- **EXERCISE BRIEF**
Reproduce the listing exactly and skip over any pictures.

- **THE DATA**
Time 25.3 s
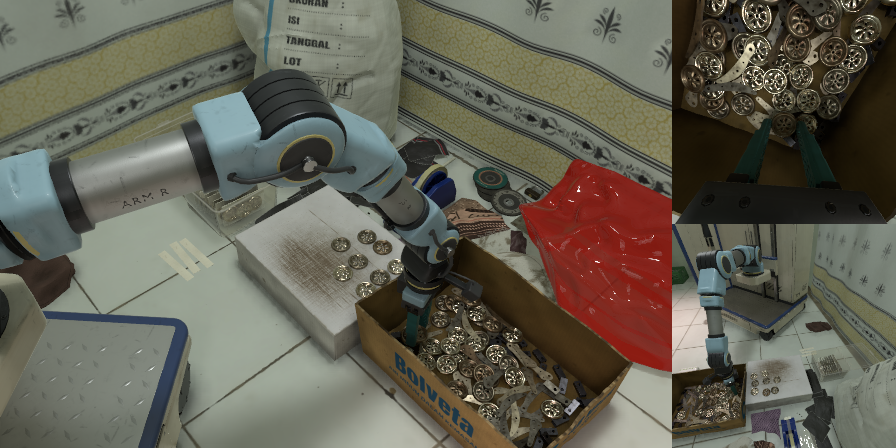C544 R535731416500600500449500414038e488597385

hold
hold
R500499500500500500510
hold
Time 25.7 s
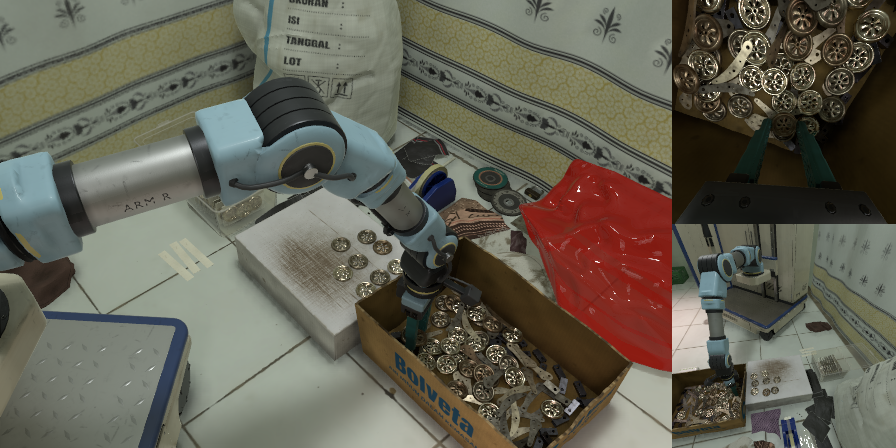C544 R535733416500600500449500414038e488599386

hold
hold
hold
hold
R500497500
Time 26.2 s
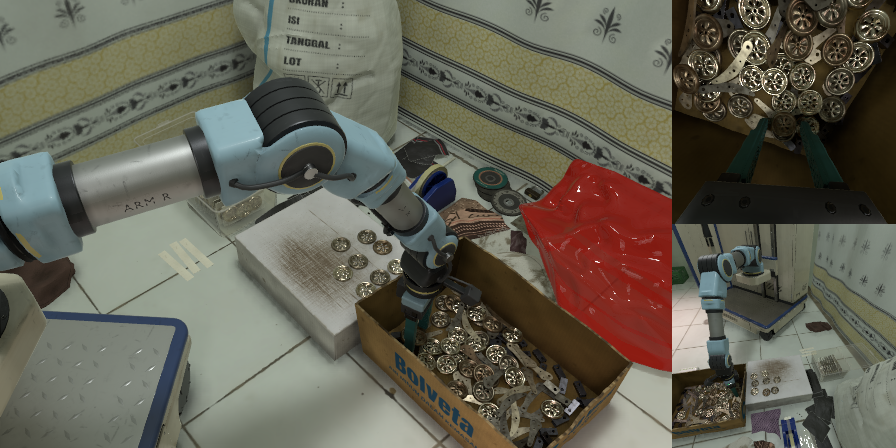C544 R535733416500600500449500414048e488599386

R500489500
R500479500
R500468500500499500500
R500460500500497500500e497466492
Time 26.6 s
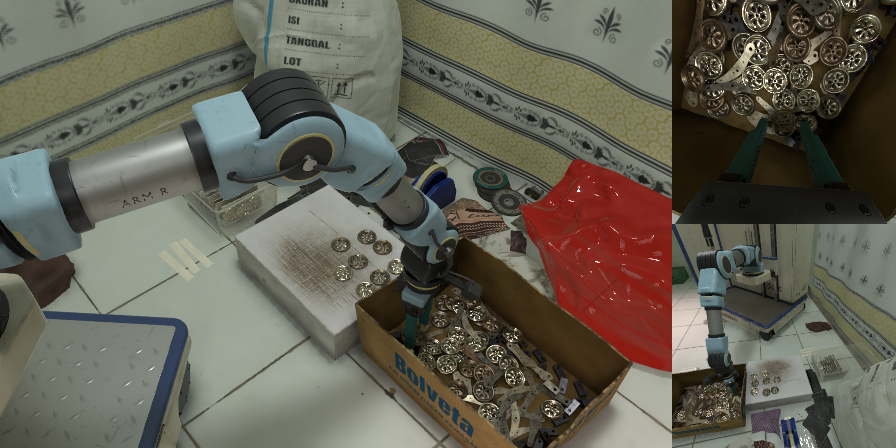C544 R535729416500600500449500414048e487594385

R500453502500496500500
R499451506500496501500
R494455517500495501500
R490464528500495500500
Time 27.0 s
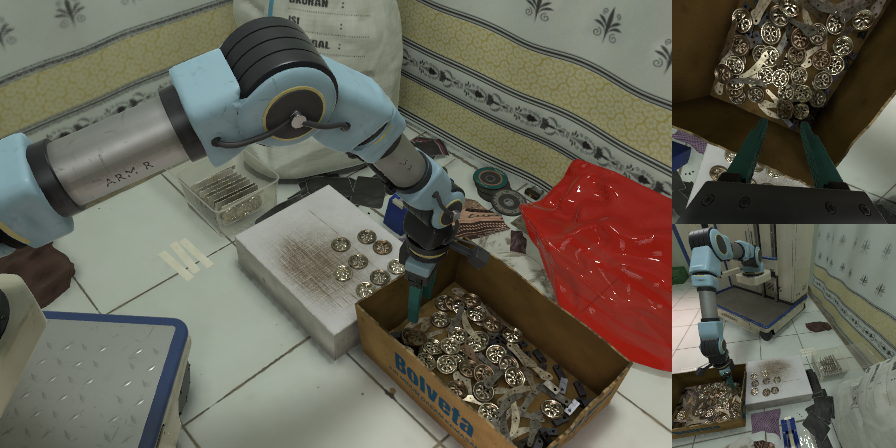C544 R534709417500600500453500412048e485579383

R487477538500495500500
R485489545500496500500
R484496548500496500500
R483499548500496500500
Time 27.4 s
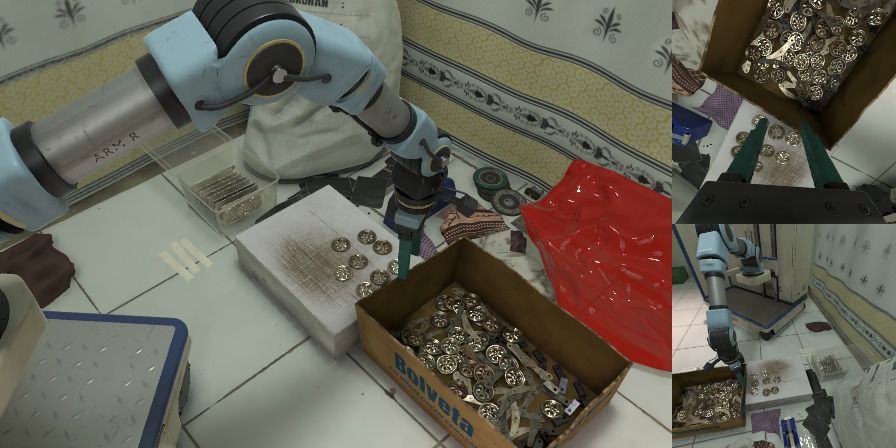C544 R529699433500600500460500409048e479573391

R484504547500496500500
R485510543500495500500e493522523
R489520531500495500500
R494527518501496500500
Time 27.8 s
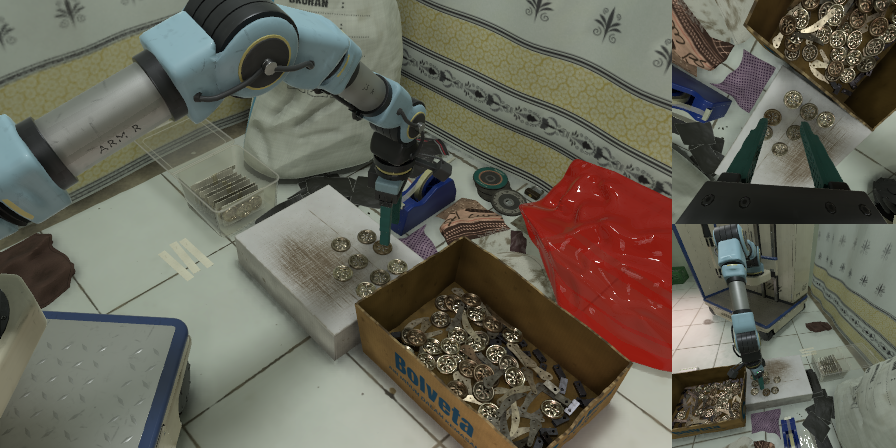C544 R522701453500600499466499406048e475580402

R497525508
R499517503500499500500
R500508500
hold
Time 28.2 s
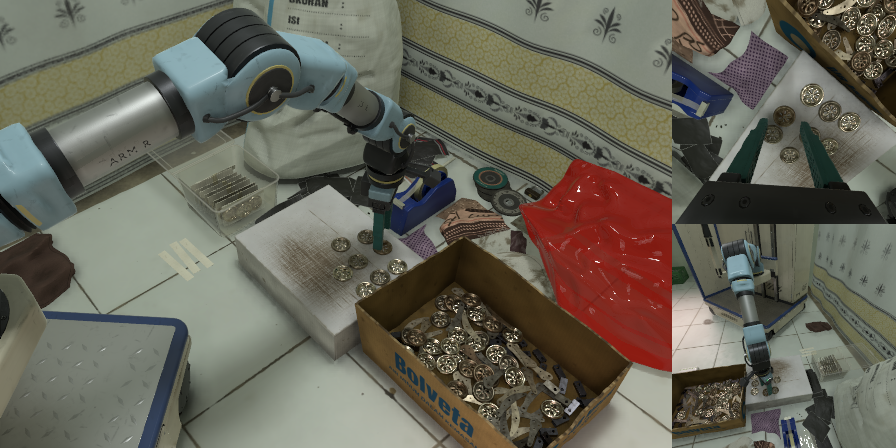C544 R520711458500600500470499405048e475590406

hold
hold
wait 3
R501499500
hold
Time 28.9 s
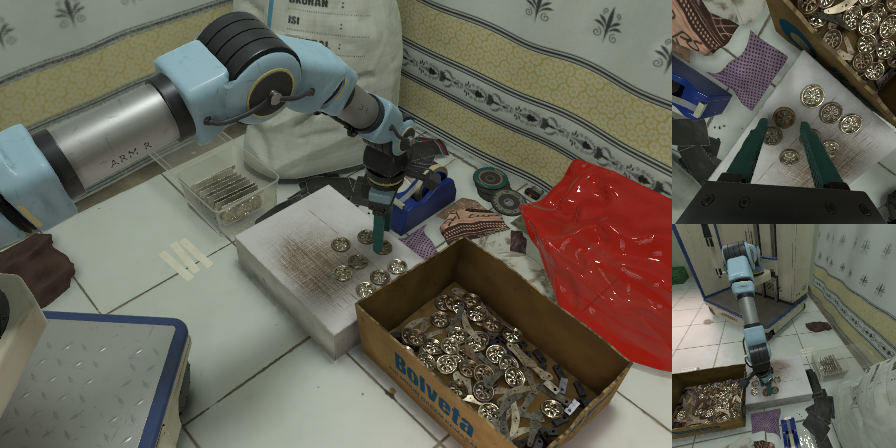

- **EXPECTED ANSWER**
Time 25.3 s
C544 R535731416500600500449500414038e488597385

hold
hold
R500499500500500500510
hold
Time 25.7 s
C544 R535733416500600500449500414038e488599386

hold
hold
hold
hold
R500497500
Time 26.2 s
C544 R535733416500600500449500414048e488599386

R500489500
R500479500
R500468500500499500500
R500460500500497500500e497466492
Time 26.6 s
C544 R535729416500600500449500414048e487594385

R500453502500496500500
R499451506500496501500
R494455517500495501500
R490464528500495500500
Time 27.0 s
C544 R534709417500600500453500412048e485579383

R487477538500495500500
R485489545500496500500
R484496548500496500500
R483499548500496500500
Time 27.4 s
C544 R529699433500600500460500409048e479573391

R484504547500496500500
R485510543500495500500e493522523
R489520531500495500500
R494527518501496500500
Time 27.8 s
C544 R522701453500600499466499406048e475580402

R497525508
R499517503500499500500
R500508500
hold
Time 28.2 s
C544 R520711458500600500470499405048e475590406

hold
hold
wait 3
R501499500
hold
Time 28.9 s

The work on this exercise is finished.